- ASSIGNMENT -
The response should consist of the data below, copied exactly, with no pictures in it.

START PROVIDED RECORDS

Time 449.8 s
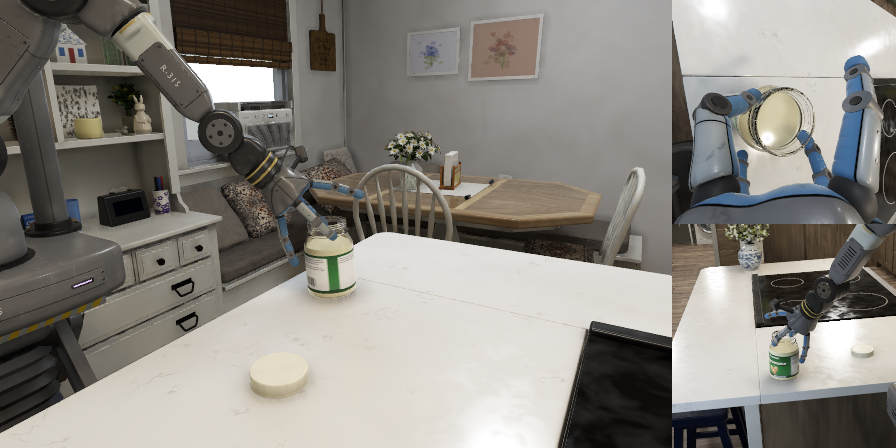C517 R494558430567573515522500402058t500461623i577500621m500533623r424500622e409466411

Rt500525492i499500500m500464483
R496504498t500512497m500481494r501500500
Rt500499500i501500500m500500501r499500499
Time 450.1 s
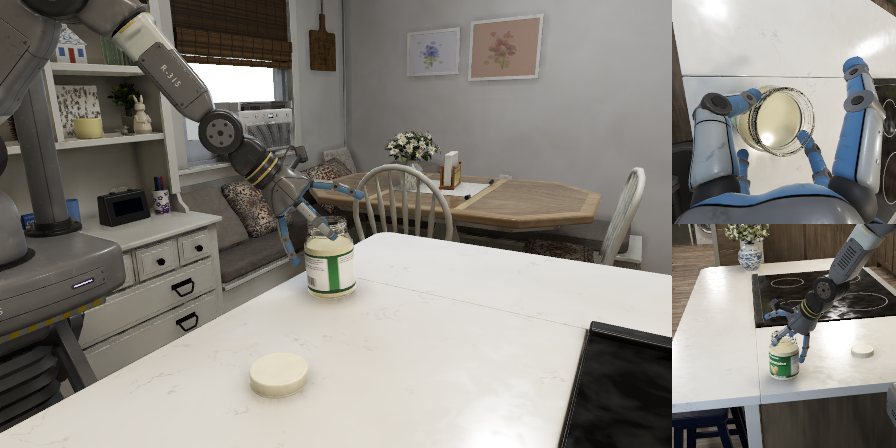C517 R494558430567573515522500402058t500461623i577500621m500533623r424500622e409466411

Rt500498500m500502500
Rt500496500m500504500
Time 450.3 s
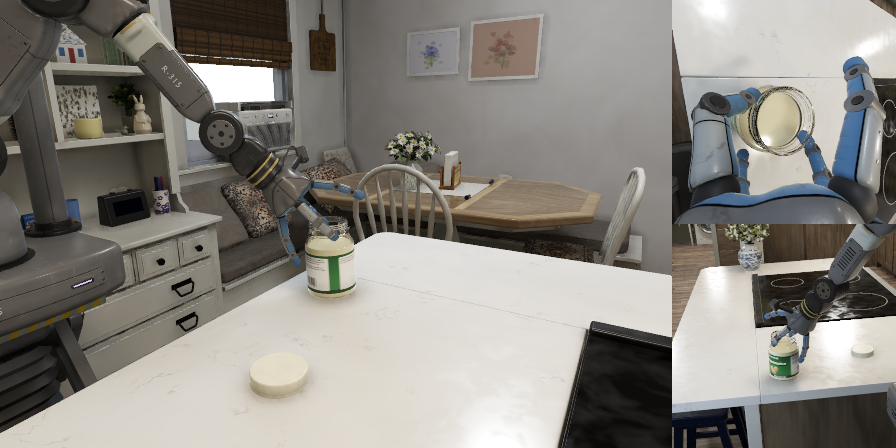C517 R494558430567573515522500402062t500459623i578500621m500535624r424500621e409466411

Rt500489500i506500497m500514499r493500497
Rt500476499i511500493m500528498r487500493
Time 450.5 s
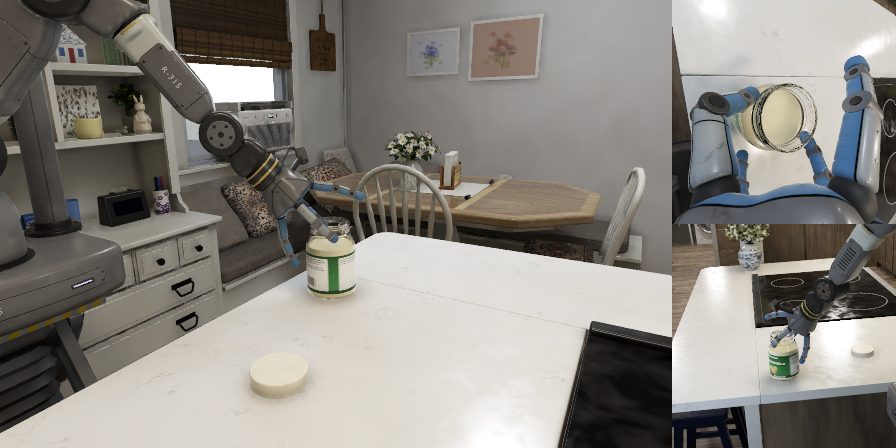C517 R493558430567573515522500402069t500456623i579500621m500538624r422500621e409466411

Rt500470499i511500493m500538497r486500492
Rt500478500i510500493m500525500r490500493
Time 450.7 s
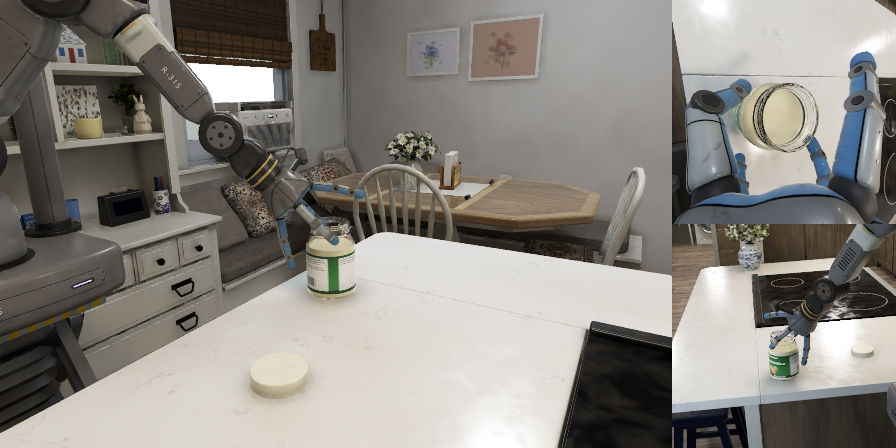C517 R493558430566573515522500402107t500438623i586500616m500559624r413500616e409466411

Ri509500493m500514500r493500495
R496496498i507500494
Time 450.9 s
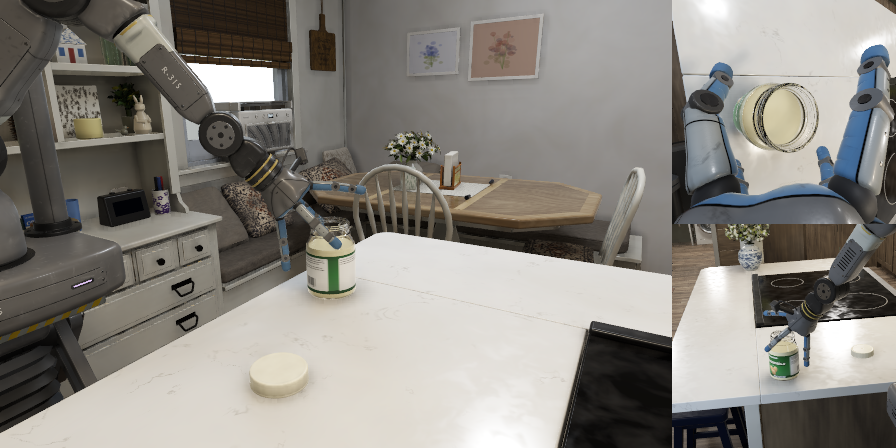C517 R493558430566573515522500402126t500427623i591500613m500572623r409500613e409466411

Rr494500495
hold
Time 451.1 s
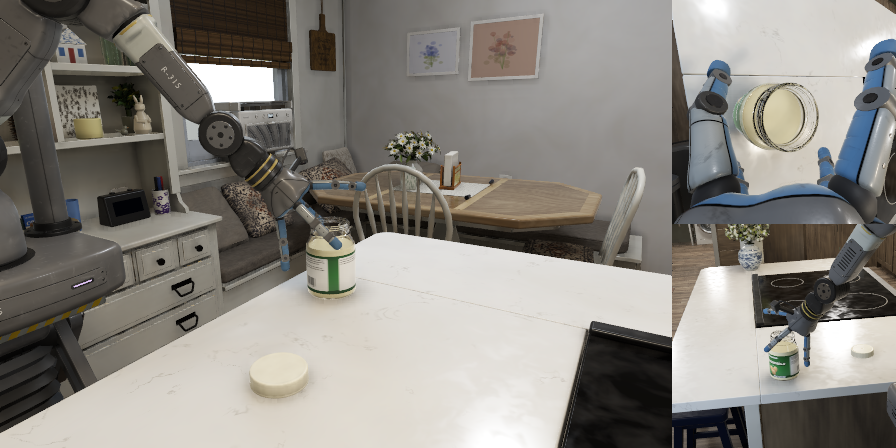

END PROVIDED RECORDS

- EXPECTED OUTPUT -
Time 449.8 s
C517 R494558430567573515522500402058t500461623i577500621m500533623r424500622e409466411

Rt500525492i499500500m500464483
R496504498t500512497m500481494r501500500
Rt500499500i501500500m500500501r499500499
Time 450.1 s
C517 R494558430567573515522500402058t500461623i577500621m500533623r424500622e409466411

Rt500498500m500502500
Rt500496500m500504500
Time 450.3 s
C517 R494558430567573515522500402062t500459623i578500621m500535624r424500621e409466411

Rt500489500i506500497m500514499r493500497
Rt500476499i511500493m500528498r487500493
Time 450.5 s
C517 R493558430567573515522500402069t500456623i579500621m500538624r422500621e409466411

Rt500470499i511500493m500538497r486500492
Rt500478500i510500493m500525500r490500493
Time 450.7 s
C517 R493558430566573515522500402107t500438623i586500616m500559624r413500616e409466411

Ri509500493m500514500r493500495
R496496498i507500494
Time 450.9 s
C517 R493558430566573515522500402126t500427623i591500613m500572623r409500613e409466411

Rr494500495
hold
Time 451.1 s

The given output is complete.